Mais perigosa, aterrorizante e frequente a prova do veneno, usada sobretudo para esclarecer a acusação de feitiçaria. Em muitas regiões de Angola denominam-se «mbambu». Só o adivinho conhece as propriedades altamente venenosas de certas plantas.
Outras vezes, dependuram o cadáver, atado de pés e mãos a um pau ou colocam-no numas andas. Dois ou quatro homens passeiam-no pela aldeia. Diante de toda a assistência silenciosa e aterrada, o adivinho pergunta ao cadáver: - Quem te matou?
O cadáver quase sempre se detém diante duma pessoa e se move bruscamente. Não há dúvida, aquele indivíduo foi o feiticeiro.
Estas práticas originam vinganças, arbitrariedades, abusos e um medo generalizado. É que o acusado não pode apelar, visto que o bantu admite um tipo de feitiçaria inconsciente, como vimos, e, além disso, nunca pode demonstrar a sua inocência ante uma prova tão irrefutável prestada desde o além-túmulo por um defunto ou seus antepassados.
Acusam em especial os indivíduos anti-sociais, misantropos, apáticos, defeituosos, irascíveis, a quem os familiares ou o adivinho odeiam, e os mais ricos. Realizam assim uma assepsia social e uma circulação de bens.» In Cultura Tradicional Bantu. Pe. Raul Ruiz de Asúa Altuna. Ed. Paulinas

À hora do almoço ela apresenta-lhe um prato e sugere:
- Querido, se o jindungo não chegar, está aqui mais.

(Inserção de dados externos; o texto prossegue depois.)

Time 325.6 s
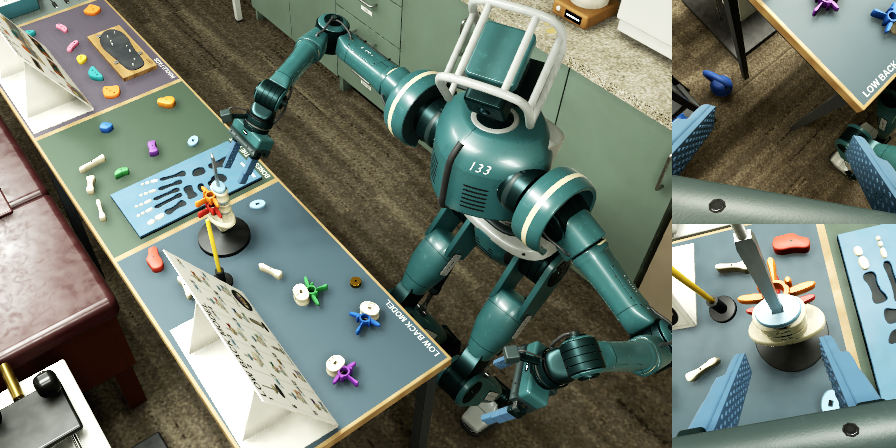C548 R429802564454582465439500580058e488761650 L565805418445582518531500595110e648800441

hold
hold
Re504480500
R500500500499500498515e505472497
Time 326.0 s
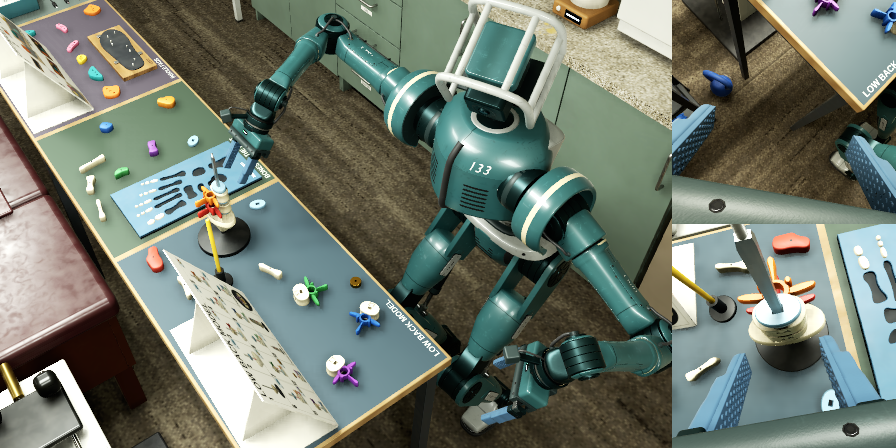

Depois do almoço sentaram-se com os olhos na TV. Viam-se imagens de Taiti, depois Hiva Ao. Falavam de Paul Gauguin e mostravam pinturas dele: Mulheres do Taiti na Praia, Mulher com uma Manga, Boatos Fúteis, e Quando é que você se casa? Gauguin, que desprezava a civilização porque isso significa destruir. A civilização da espoliação para ganhar dinheiro. Arrasar com povos, civilizações que apenas amavam a natureza e não davam valor ao ouro e diamantes, a não ser para enfeites cerimoniais. Os considerados inferiores eram na realidade superiores. Ainda hoje essa condição se mantém, basta observar o que se passa com a exploração das populações onde existem petróleo e diamantes.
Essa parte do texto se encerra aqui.